Yaptığı filmler ana akıma girmeyen fakat bağımsız olarak da nitelemenin pek mümkün olmadığı Gregg Araki’nin son filmi Karda Beyaz Bir Kuş-White Bird in a Blizzard beklentileri karşılayamayan vasat bir film. Laura Kasiscke’nin aynı adlı romanından uyarlanan film, yer yer gerilim dozu yükselen bir büyüme öyküsünü ele alıyor.
Liseye devam etmekte olan Kat, ergenlikle beraber bedenini ve cinselliğini keşfetmekte, erkek arkadaşıyla çeşitli maceralar yaşamakta olan akranlarından farksız bir kızdır. Dışarıdan oldukça mutlu bir izlenim uyandıran ailesi ise içeride ciddi sıkıntılar barındırmaktadır. Kat’in annesi Eve, yaşadığı monoton hayattan usanmış, kocasından rahatsız ve kızının gençliğini ve güzelliğini kıskanan biridir. Okuldan döndüğü bir gün babasının, annesinin arkasında hiç bir iz bırakmadan gittiğini söylemesiyle genç kızın hayatı ilk anda hissedilmeyen, fakat etkisi sonradan anlaşılacak bir boşlukla kaplanacaktır.

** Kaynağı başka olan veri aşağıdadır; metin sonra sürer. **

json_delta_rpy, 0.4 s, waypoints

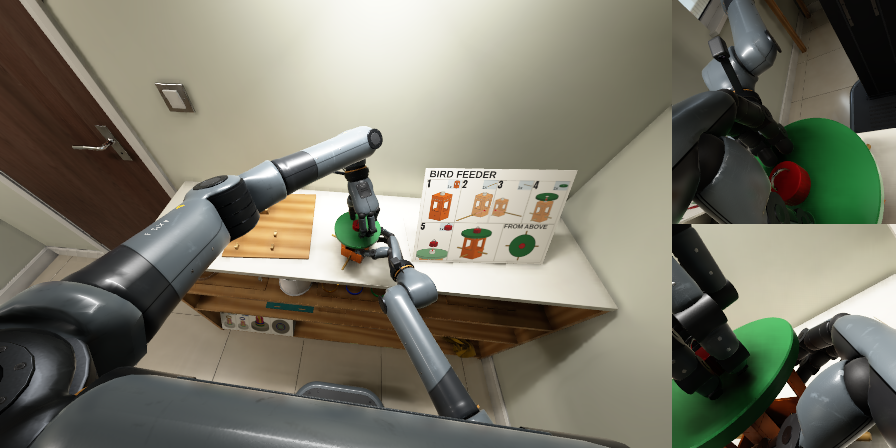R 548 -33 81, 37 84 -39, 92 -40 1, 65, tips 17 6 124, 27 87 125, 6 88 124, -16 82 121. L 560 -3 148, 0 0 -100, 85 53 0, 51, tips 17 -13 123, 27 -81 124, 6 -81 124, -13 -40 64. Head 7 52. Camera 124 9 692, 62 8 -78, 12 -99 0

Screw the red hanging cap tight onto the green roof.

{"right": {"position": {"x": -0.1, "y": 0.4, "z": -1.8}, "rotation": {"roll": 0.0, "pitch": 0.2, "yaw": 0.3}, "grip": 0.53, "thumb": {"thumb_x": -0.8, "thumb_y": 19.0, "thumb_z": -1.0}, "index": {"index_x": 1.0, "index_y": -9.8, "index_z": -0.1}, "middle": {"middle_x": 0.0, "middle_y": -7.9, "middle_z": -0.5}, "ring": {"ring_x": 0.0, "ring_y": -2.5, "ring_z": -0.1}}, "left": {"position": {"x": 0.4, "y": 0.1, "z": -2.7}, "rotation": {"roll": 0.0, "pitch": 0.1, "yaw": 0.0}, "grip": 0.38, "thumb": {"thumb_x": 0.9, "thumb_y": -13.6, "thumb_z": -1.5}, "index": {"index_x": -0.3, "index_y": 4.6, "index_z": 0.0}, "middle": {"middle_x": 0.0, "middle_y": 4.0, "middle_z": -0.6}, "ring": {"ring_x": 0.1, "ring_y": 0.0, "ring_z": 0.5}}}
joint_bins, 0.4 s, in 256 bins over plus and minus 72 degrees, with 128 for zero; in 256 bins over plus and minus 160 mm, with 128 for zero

Açılış sahnesiyle güzel bir film geliyor dedirten Karda Beyaz Bir Kuş, malesef bu güzelliği ve başarıyı filmin bütününe yayamayıp, güzel sahnelere sahip sıradan bir film olmaktan öteye geçemiyor. Filmin ilk bölümü; annesinin gidişini ergenliğin getirdiği duygular pek yadırgamayan, üzerine çok düşünmeyen karakterin, zamanla içinde oluşan boşluğu doldurmak adına bilinmezleri öğrenerek rahatlamaya çalıştığı bir psikolojik-dram izlenimi uyandırıyor. İkinci bölümde ise film adeta kabuk değiştiriyor. Gerilim seviyesini bir hayli yukarı çekip, kızın haline üzülen seyirciyi olayın aslını çözmeye çalışan birer dedektife çeviriyor. Türlerin birbirleriyle dansı filmlere ustalıkla yedirildiği takdirde ortaya leziz sonuçlar çıkabiliyor fakat Karda Beyaz Bir Kuş’ta bu durum o kadar sert verilmiş ki rahatsız edici olmaktan kurtulamamış.

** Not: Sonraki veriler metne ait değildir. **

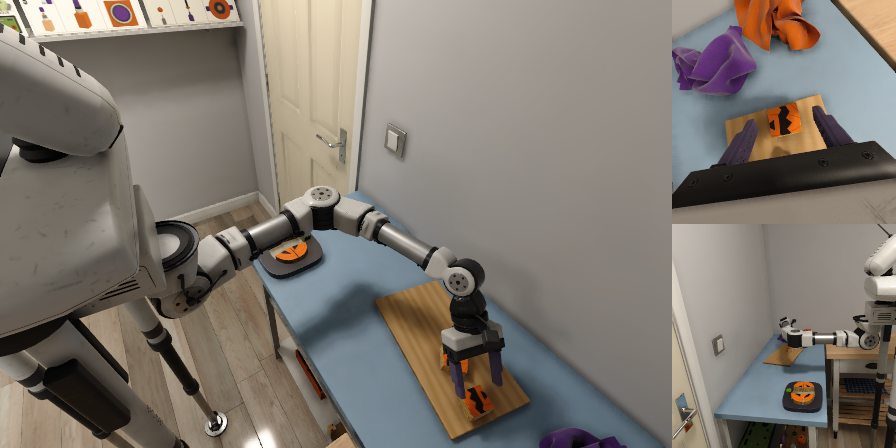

Uyarlama filmlerin en büyük problemlerinden olan karakterlere gerekli derinliğin verilememe durumu Karda Beyaz Bir Kuş için geçerli değil. Doğru kırpılmalar ve gerekli dahil etmeler ile yazılmış senaryo, filmdeki önemli karakterlerin hemen hepsi ile ilgili yeterli ve tutarlı bilgileri veriyor. Kat’in, psikolog seansları, arkadaşlarıyla ve ilişki yaşadığı erkeklerle konuşmalarıyla gerçeklere dair ipuçları yakalamaları güzel yansıtılabilmiş fakat seyirci filmden önde gidip olacakları tahmin edebiliyor ve bu durumda bir yerden sonra sıkıcı bir hal alıyor. Yönetmen bu durumun farkına varmış olacak ki küçük kurgusal denemelerle bunu aşmaya çalışmış fakat başarılı olamamış. Süpriz bir kırılma noktası ve ne yapsak da seyirciyi -okuyucuyu- şaşırtırız diye eklendiği belli son bölümüyle de yaratmak istediği etkiyi uyandıramıyor film.
Shailene Woodley’nin başarılı performansının yanında Eva Green, karakterinin farklı dönemlerine hayat vermesine rağmen çok da göz doldurucu bir performans sergilemiyor. Seyirciyi sıkmayan, akıcı bir film olmasına rağmen genel yapı itibariyle ortalama bir film olan White Bird in a Blizzard, karda gözükmeyecek beyaz bir kuş gibi, sinema tarihi içinde kaybolmaya mahkum bir çalışma.
Yazar Puanı
Puan - 52%
52%
White Bird in a Blizzard, karda gözükmeyecek beyaz bir kuş gibi, sinema tarihi içinde kaybolmaya mahkum bir film.